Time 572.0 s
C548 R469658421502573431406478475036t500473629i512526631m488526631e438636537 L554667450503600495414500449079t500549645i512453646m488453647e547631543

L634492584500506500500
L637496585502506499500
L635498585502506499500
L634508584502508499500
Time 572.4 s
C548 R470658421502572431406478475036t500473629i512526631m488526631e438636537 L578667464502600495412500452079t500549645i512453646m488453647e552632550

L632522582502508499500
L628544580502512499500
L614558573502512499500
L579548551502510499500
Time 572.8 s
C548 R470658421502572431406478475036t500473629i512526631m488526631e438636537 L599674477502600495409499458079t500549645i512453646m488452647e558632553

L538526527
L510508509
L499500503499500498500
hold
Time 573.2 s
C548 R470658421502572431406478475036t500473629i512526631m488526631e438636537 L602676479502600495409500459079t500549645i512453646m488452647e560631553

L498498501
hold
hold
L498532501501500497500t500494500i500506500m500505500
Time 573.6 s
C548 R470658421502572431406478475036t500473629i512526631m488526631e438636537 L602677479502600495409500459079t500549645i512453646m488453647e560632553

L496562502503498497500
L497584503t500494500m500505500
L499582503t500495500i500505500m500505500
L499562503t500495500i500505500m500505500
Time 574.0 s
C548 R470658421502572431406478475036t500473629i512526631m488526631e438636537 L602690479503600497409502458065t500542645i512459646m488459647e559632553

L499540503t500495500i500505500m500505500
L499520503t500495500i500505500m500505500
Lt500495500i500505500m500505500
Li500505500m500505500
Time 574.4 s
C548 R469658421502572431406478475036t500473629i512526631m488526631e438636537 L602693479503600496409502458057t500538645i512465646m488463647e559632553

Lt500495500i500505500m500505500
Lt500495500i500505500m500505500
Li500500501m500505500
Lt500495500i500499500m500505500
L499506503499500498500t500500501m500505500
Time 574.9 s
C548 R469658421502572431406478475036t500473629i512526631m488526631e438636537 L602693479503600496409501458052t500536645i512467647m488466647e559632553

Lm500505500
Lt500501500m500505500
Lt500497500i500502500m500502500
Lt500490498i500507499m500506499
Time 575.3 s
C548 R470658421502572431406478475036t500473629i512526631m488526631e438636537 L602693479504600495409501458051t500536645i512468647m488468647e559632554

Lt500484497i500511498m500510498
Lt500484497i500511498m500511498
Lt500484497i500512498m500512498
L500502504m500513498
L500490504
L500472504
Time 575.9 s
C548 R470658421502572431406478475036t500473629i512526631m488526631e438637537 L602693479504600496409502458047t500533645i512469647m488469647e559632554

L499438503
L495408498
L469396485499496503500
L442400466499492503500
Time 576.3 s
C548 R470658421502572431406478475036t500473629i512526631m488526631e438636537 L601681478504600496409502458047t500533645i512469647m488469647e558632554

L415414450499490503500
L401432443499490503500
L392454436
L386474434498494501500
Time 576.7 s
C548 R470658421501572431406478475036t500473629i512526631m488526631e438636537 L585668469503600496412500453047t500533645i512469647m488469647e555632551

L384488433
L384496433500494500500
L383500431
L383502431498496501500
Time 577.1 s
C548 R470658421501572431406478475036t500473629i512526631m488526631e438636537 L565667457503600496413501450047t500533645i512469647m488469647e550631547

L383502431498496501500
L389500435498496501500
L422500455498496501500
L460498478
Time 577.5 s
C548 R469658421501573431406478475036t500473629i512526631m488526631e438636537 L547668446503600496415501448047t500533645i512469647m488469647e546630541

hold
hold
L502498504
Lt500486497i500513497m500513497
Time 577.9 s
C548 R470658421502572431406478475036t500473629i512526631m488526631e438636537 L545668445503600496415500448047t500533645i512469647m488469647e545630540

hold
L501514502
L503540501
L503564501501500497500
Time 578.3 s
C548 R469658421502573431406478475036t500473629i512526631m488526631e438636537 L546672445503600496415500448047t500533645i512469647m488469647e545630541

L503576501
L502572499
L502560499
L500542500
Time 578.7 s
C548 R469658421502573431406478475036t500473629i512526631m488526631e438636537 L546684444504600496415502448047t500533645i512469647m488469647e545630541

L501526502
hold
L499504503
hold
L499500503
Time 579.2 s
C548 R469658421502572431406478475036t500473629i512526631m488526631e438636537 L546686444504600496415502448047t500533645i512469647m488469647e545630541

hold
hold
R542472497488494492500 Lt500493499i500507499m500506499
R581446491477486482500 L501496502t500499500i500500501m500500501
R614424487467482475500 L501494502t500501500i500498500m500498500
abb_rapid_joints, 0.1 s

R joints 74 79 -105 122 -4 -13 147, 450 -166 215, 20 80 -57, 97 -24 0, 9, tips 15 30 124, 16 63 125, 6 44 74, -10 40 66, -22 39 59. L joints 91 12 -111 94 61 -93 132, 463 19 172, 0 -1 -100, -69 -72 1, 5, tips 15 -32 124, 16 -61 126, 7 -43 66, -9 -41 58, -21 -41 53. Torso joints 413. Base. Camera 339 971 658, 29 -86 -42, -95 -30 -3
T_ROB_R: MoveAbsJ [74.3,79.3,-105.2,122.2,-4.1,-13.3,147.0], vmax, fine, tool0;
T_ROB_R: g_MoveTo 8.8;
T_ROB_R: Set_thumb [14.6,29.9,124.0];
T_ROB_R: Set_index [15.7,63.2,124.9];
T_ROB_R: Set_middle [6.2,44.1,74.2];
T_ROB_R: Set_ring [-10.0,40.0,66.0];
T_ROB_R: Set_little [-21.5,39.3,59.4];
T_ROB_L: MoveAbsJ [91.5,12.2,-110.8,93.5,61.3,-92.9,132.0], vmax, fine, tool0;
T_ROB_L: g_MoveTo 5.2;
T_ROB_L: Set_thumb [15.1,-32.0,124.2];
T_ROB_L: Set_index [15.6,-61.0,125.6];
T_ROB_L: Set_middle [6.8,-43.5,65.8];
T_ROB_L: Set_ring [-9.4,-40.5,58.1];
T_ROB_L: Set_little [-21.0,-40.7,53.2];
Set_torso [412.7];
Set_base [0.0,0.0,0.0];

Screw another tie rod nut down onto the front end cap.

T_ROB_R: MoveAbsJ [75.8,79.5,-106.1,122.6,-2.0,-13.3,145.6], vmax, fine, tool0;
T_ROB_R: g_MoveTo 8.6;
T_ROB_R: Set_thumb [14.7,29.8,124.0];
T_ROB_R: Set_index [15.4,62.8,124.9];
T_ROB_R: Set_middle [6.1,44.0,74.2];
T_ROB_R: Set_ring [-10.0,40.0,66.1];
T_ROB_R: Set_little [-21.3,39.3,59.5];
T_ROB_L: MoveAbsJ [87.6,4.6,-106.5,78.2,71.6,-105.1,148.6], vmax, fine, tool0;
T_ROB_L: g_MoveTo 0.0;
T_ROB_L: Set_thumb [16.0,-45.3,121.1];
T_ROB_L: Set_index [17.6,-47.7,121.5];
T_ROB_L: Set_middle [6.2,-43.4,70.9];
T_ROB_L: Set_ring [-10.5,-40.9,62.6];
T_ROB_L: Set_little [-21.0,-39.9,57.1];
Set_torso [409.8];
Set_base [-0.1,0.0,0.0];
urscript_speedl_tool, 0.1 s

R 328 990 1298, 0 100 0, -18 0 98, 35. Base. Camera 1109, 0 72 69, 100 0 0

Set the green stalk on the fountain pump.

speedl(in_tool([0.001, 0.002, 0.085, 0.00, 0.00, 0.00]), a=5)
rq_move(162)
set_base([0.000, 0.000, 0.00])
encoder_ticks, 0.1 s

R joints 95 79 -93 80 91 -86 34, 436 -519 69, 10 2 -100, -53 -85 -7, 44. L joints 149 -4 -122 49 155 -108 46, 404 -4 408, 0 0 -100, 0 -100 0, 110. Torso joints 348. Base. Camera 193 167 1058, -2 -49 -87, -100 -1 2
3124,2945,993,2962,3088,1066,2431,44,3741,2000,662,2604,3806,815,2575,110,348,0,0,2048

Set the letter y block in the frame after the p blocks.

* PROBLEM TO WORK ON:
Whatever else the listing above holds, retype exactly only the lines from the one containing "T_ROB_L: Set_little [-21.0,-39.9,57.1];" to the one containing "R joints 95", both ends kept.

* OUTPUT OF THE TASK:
T_ROB_L: Set_little [-21.0,-39.9,57.1];
Set_torso [409.8];
Set_base [-0.1,0.0,0.0];
urscript_speedl_tool, 0.1 s

R 328 990 1298, 0 100 0, -18 0 98, 35. Base. Camera 1109, 0 72 69, 100 0 0

Set the green stalk on the fountain pump.

speedl(in_tool([0.001, 0.002, 0.085, 0.00, 0.00, 0.00]), a=5)
rq_move(162)
set_base([0.000, 0.000, 0.00])
encoder_ticks, 0.1 s

R joints 95 79 -93 80 91 -86 34, 436 -519 69, 10 2 -100, -53 -85 -7, 44. L joints 149 -4 -122 49 155 -108 46, 404 -4 408, 0 0 -100, 0 -100 0, 110. Torso joints 348. Base. Camera 193 167 1058, -2 -49 -87, -100 -1 2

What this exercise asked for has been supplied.